Calculate the number of molecules of NBr3 in 25.0 g NBr3. Use a molar mass with at least as many significant figures as the data given.
How many moles do you have in 25.0 g NBr3? That is 25.0/molar mass = ?
How many molecules in that number of moles?
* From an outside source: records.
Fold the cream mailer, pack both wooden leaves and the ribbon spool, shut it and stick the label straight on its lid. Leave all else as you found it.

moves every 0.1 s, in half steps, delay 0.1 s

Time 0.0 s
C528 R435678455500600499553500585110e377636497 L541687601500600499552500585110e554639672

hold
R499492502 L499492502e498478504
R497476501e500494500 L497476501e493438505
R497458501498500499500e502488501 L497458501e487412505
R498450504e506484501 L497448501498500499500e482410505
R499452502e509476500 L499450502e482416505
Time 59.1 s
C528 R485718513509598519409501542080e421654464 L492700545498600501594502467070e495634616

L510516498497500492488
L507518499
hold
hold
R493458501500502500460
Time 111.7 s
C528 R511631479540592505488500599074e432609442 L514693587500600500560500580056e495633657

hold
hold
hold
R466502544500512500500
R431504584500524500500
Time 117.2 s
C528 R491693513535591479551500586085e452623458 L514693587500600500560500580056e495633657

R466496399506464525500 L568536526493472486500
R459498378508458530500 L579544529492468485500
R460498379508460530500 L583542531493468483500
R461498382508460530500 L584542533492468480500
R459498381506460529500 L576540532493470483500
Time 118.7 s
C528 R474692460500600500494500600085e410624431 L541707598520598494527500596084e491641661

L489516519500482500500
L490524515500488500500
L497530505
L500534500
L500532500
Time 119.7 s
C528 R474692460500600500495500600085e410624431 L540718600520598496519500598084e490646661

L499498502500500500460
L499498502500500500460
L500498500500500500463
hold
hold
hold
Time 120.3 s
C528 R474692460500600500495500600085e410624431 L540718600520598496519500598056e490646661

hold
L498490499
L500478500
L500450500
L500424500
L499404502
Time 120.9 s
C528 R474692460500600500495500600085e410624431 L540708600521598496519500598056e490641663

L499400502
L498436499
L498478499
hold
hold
Remember there are 6.02E23 molecules in a mole of anything Then multiply that by 3 since there are 3 atoms Br in each molecule of NBr3.
To calculate the number of molecules of NBr3 in 25.0 g of NBr3, you will need to follow these steps:
1. Determine the molar mass of NBr3.
- N has an atomic mass of 14.01 g/mol.
- Br has an atomic mass of 79.90 g/mol.
Therefore, the molar mass of NBr3 is:
(1 x 14.01 g/mol) + (3 x 79.90 g/mol) = 253.71 g/mol
2. Use the molar mass to convert grams of NBr3 to moles of NBr3.
Number of moles = Mass of substance (g) / Molar mass (g/mol)
Number of moles = 25.0 g / 253.71 g/mol = 0.0985 mol
3. Use Avogadro's number to convert moles of NBr3 to molecules of NBr3.
1 mole of any substance contains 6.022 × 10^23 molecules.
Number of molecules = Number of moles × (6.022 × 10^23 molecules/mol)
Number of molecules = 0.0985 mol × (6.022 × 10^23 molecules/mol) = 5.928 × 10^22 molecules
Therefore, there are approximately 5.928 × 10^22 molecules of NBr3 in 25.0 g of NBr3.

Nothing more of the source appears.